The next part of the lectures, that dealing with the causes of the slow progress of opulence, forms the foundation for Book III of the Wealth of Nations. The influence of commerce on manners disappears as an independent heading, but most of the matter dealt with under it is utilised in the discussions of education and military organisation.

Besides consumption, two other subjects, stock-jobbing and the Mississippi scheme, which are treated at some length in the lectures, are altogether omitted in the Wealth of Nations. The description of stock-jobbing was probably left out because better suited to the youthful hearers of the lectures than to the maturer readers of the book. The Mississippi scheme was omitted, Smith himself says, because it had been adequately discussed by Du Verney.
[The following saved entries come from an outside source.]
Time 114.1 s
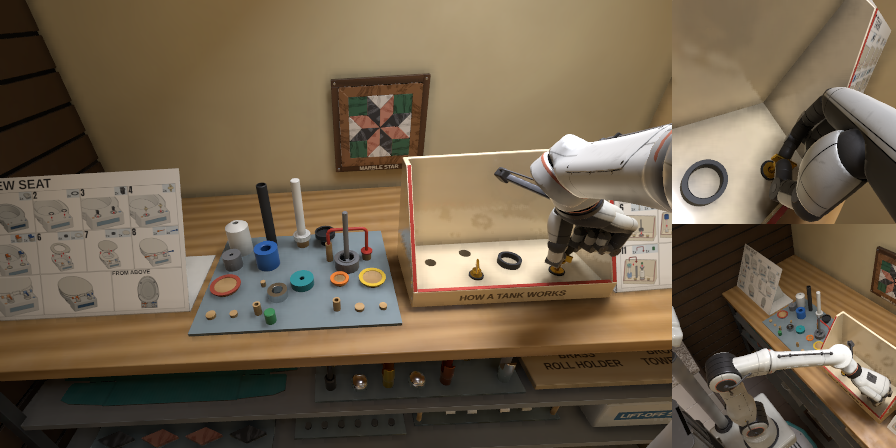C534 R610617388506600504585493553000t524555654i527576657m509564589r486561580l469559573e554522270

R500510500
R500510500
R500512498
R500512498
Here and there discrepancies may be found between the opinions expressed in the lectures and those expressed in the book. The reasonable and straightforward view of the effects of the corn bounty is replaced by a more recondite though less satisfactory doctrine. The remark as to the inconvenience of regulations on foreign commerce having been alleviated by the fact that they encourage trade with countries from which imported raw materials came and discourage it with those from which manufactured goods came63 does not reappear in the book. The passage in the Lectures is probably much condensed, and perhaps misrepresents what Adam Smith said. If it does not, it shows him to have been not entirely free from protectionist fallacies at the time the lectures were delivered.64

There are some very obvious additions, the most prominent being the account of the French physiocratic or agricultural system which occupies the last chapter of Book IV. The article on the relations of church and state (Bk. V, ch. i, pt. iii, art. 3) also appears to be a clear addition, at any rate in so far as the lectures on police and revenue are concerned, but, as we shall see presently, tradition seems to say that Smith did deal with ecclesiastical establishments in this department of his lectures on jurisprudence, so that possibly the lecture notes are deficient at this particular point, or the subject was omitted for the particular year in which the notes were taken. Then there is the long chapter on colonies. The fact of colonies having attracted Adam Smith’s attention during the interval between the lectures and the publication of his book is not very surprising when we remember that the interval coincided almost exactly with the period from the beginning of the attempt to tax the colonies to the Declaration of Independence.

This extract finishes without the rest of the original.